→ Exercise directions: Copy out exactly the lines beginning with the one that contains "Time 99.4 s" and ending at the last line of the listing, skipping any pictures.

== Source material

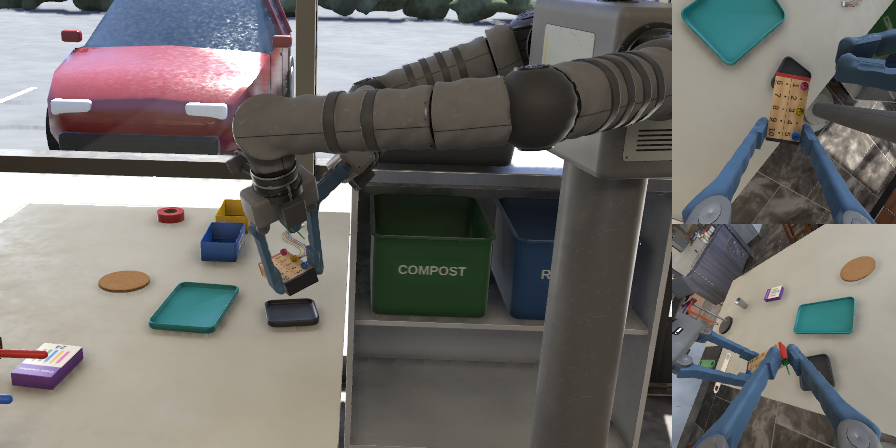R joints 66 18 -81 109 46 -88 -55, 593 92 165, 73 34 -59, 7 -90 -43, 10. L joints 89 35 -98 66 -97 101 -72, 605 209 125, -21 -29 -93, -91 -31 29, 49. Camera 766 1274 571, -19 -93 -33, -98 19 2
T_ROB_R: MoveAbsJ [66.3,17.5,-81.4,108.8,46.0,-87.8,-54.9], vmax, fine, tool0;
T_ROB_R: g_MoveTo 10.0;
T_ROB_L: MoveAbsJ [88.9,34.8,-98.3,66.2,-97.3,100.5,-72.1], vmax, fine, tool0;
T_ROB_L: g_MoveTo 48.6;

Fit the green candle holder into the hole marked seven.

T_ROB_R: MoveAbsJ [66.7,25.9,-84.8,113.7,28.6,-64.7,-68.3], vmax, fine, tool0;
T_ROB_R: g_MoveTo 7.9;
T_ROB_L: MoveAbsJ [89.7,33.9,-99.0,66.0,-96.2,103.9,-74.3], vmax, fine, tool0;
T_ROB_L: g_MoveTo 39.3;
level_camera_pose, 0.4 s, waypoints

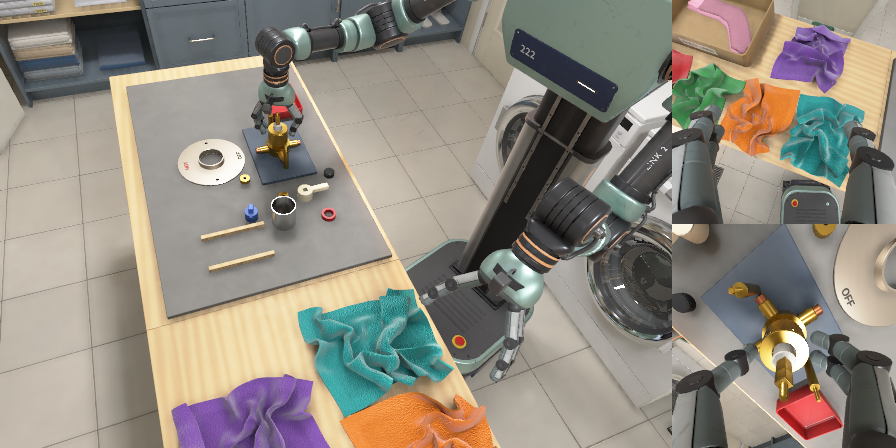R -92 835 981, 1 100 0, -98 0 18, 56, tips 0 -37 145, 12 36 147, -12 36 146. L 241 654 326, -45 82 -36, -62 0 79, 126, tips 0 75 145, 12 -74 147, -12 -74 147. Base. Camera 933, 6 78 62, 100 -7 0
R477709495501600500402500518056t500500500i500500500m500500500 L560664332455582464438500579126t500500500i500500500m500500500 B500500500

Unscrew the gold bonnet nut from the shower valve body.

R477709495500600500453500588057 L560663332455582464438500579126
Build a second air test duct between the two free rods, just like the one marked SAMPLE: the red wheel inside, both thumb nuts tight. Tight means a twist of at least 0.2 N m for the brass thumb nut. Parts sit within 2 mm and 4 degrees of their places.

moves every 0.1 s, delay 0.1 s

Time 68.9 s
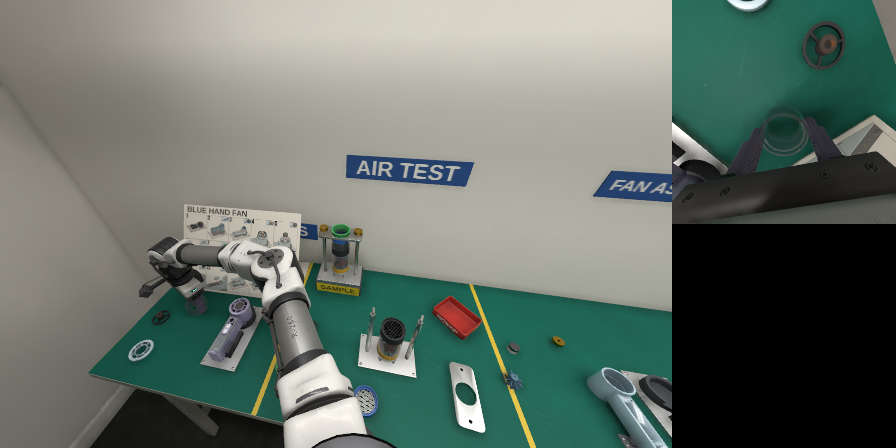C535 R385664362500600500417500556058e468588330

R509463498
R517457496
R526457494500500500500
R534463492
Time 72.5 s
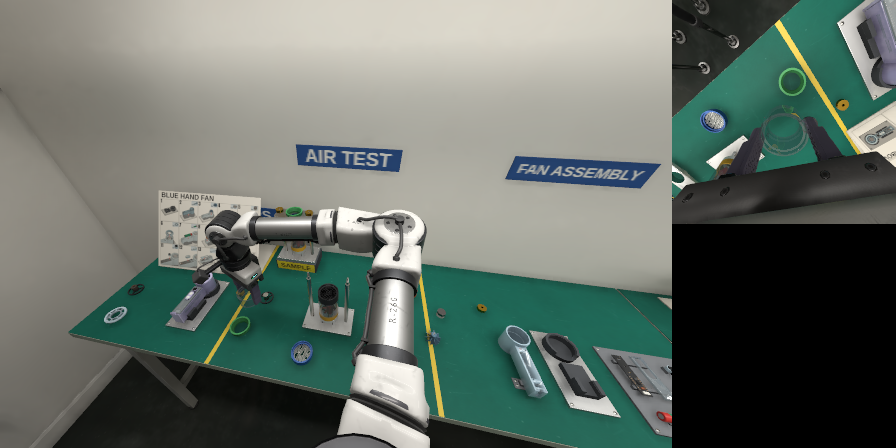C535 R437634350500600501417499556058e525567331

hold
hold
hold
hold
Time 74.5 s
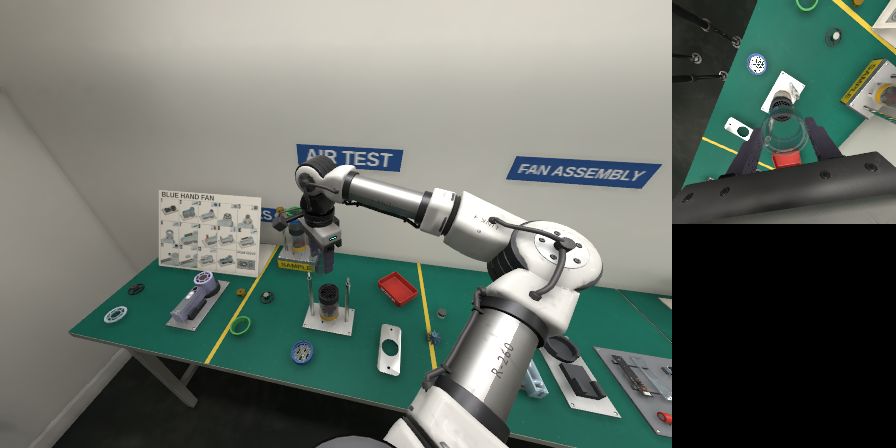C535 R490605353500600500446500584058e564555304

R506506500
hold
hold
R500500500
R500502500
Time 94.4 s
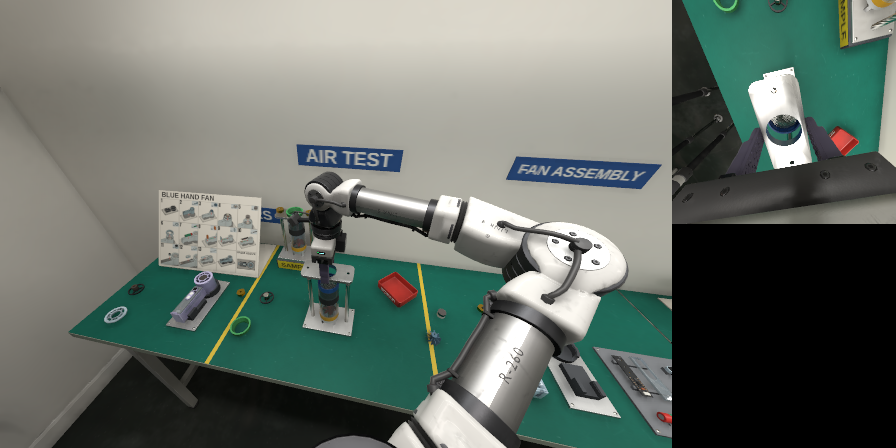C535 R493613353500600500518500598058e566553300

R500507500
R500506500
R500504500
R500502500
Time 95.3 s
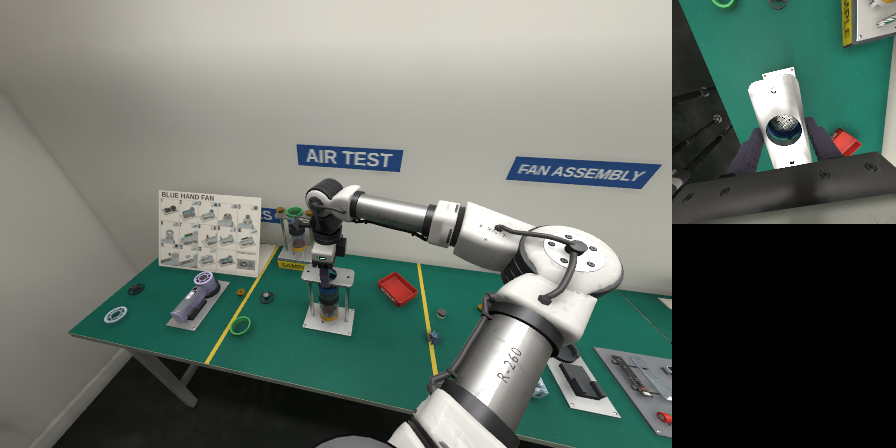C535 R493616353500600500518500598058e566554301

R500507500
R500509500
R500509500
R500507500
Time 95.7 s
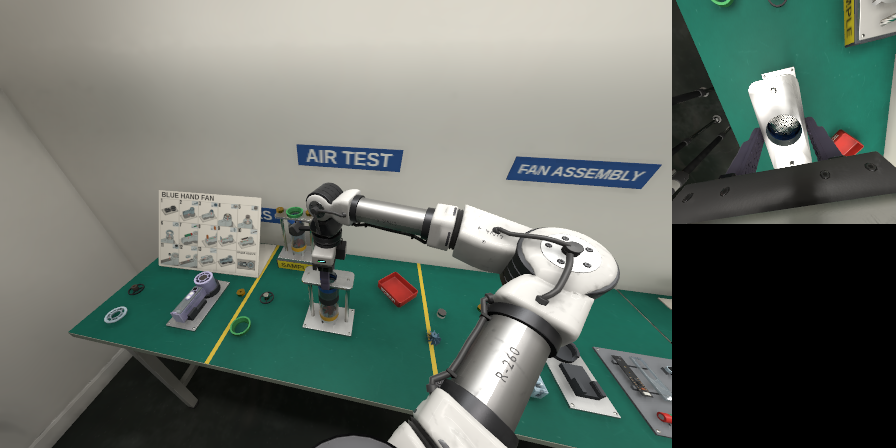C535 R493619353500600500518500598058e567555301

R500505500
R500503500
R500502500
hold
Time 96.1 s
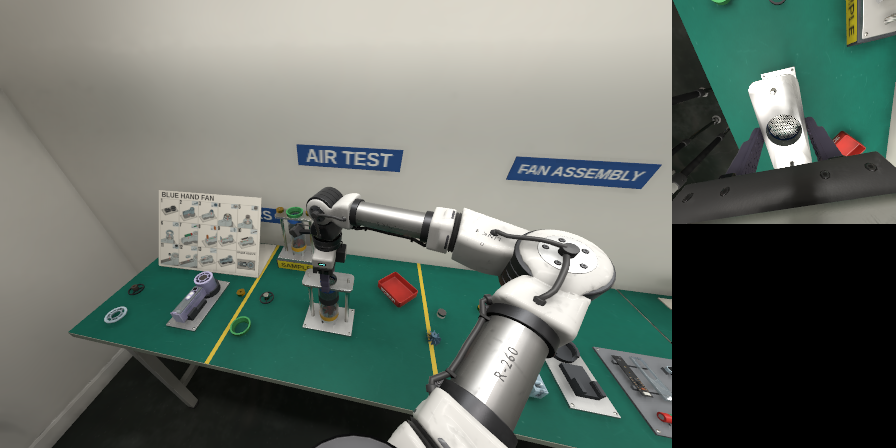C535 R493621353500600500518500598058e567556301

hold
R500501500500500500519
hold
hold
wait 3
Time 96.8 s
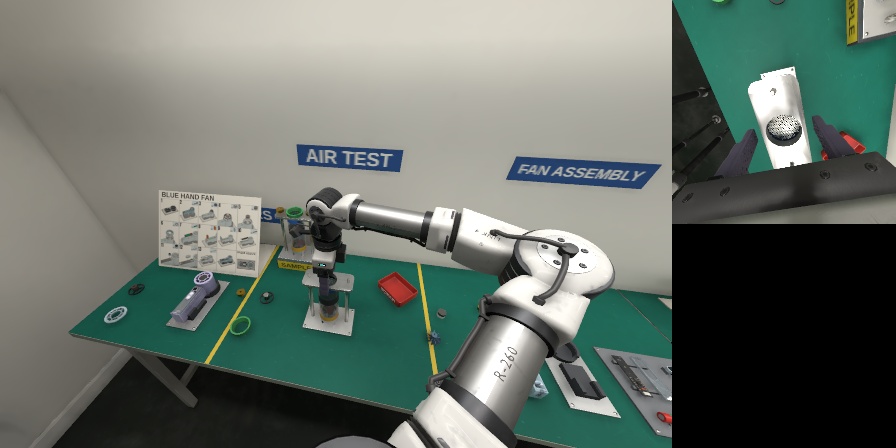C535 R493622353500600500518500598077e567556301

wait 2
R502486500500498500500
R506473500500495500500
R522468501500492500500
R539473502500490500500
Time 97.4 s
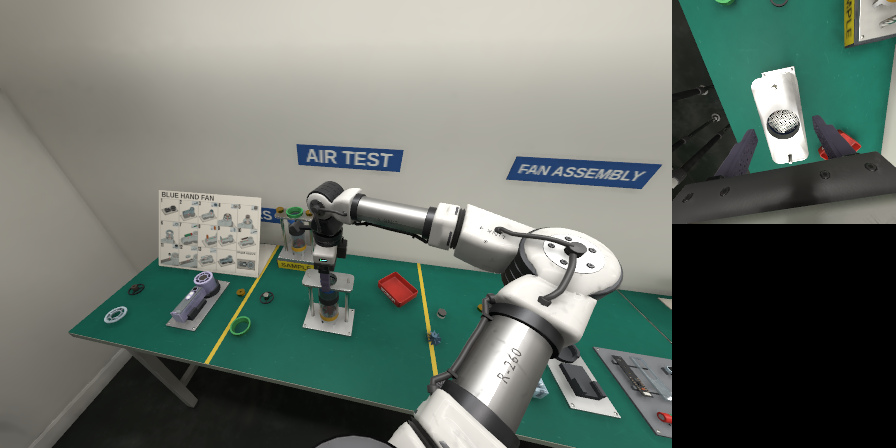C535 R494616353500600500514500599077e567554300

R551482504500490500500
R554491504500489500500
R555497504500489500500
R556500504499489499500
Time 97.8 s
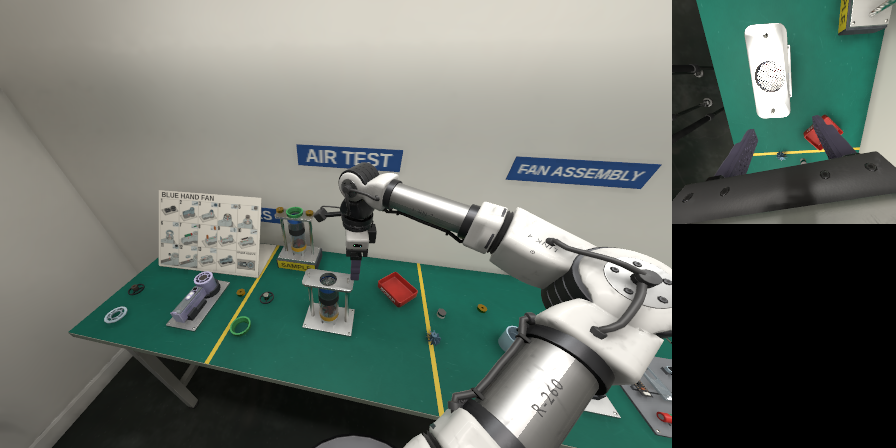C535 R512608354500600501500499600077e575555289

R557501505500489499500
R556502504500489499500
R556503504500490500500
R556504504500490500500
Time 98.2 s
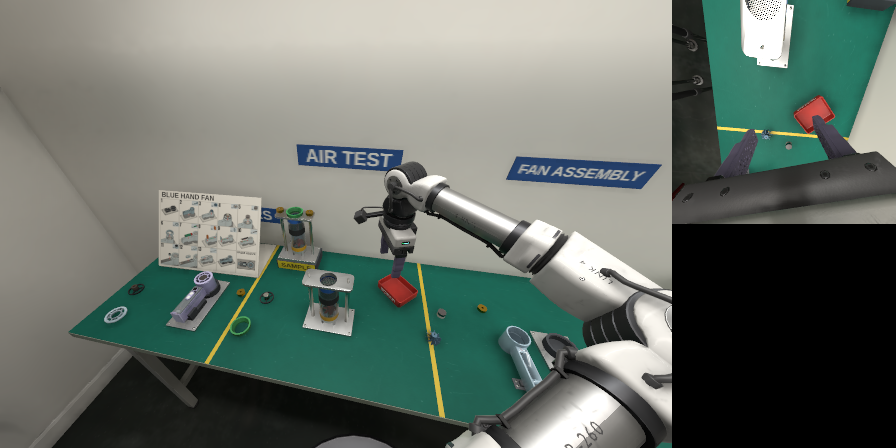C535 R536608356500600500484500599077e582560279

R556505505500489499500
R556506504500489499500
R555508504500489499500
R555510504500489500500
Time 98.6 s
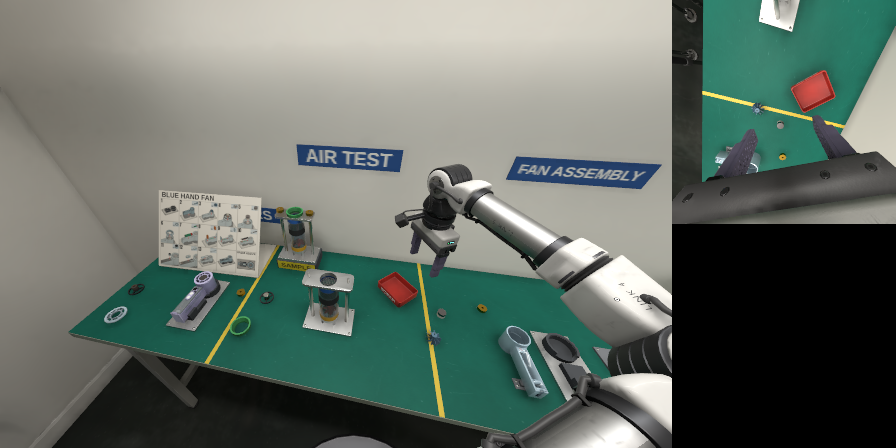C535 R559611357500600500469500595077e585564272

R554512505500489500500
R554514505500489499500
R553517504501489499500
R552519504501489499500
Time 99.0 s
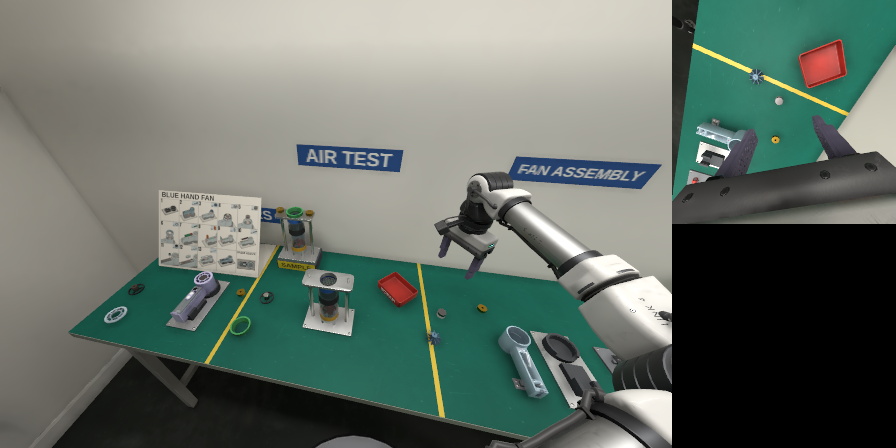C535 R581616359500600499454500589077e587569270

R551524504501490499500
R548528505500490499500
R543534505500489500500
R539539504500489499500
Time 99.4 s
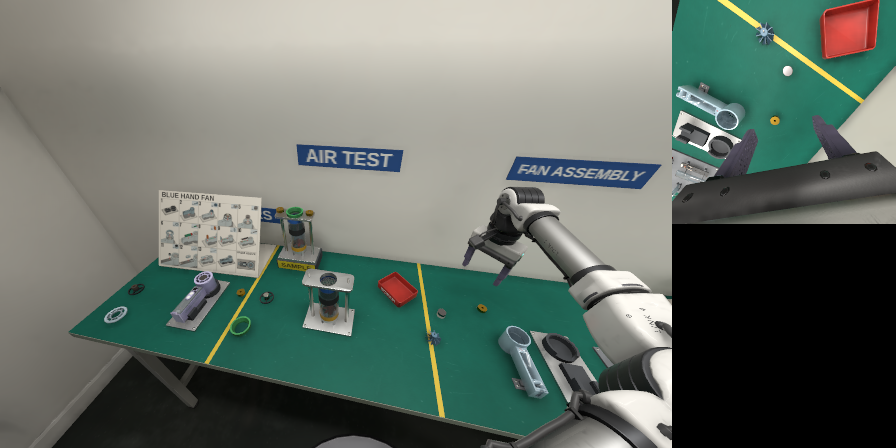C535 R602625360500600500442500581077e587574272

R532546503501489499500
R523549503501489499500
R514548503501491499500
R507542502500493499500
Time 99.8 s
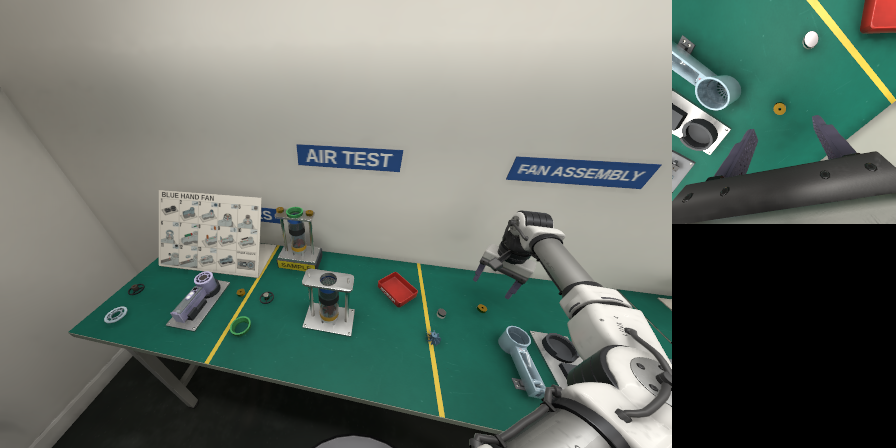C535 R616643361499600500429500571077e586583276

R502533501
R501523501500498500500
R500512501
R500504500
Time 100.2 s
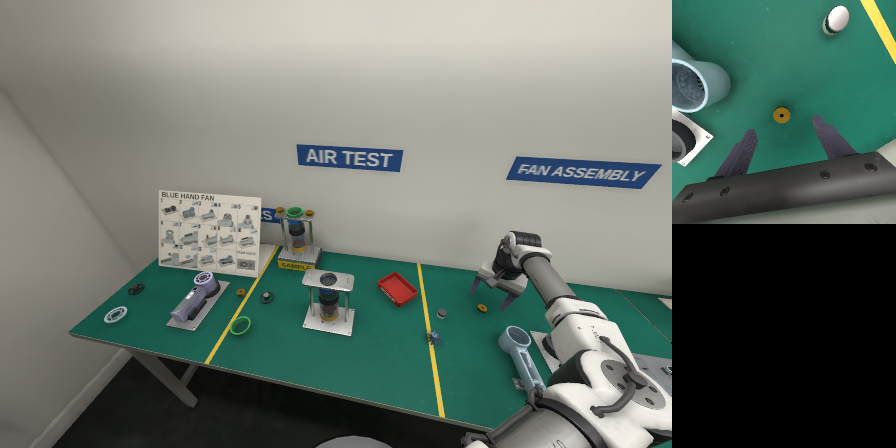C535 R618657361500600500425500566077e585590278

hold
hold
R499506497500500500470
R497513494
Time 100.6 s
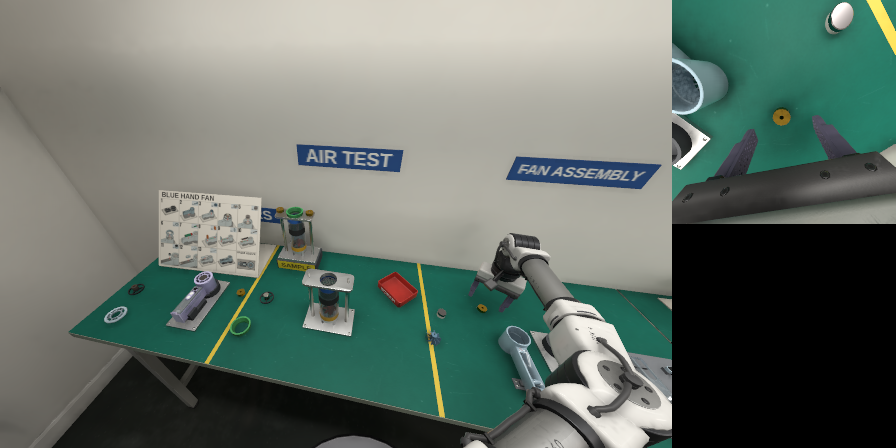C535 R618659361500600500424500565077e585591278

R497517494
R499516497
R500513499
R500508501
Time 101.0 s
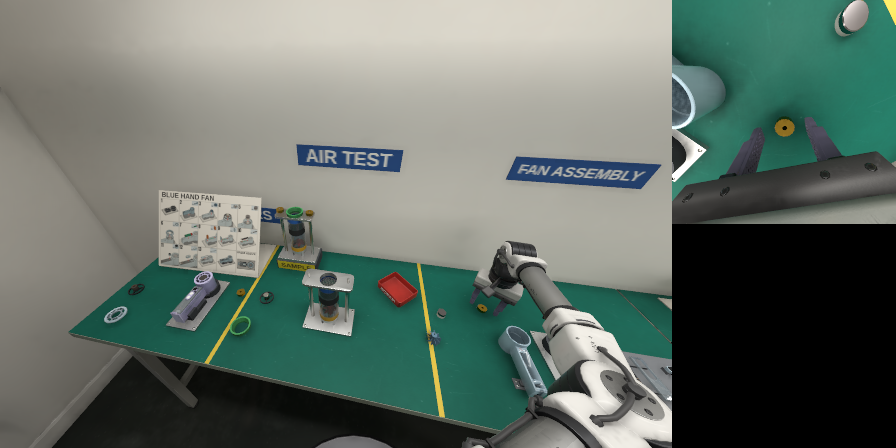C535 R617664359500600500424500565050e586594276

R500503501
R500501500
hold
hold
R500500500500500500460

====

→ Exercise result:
Time 99.4 s
C535 R602625360500600500442500581077e587574272

R532546503501489499500
R523549503501489499500
R514548503501491499500
R507542502500493499500
Time 99.8 s
C535 R616643361499600500429500571077e586583276

R502533501
R501523501500498500500
R500512501
R500504500
Time 100.2 s
C535 R618657361500600500425500566077e585590278

hold
hold
R499506497500500500470
R497513494
Time 100.6 s
C535 R618659361500600500424500565077e585591278

R497517494
R499516497
R500513499
R500508501
Time 101.0 s
C535 R617664359500600500424500565050e586594276

R500503501
R500501500
hold
hold
R500500500500500500460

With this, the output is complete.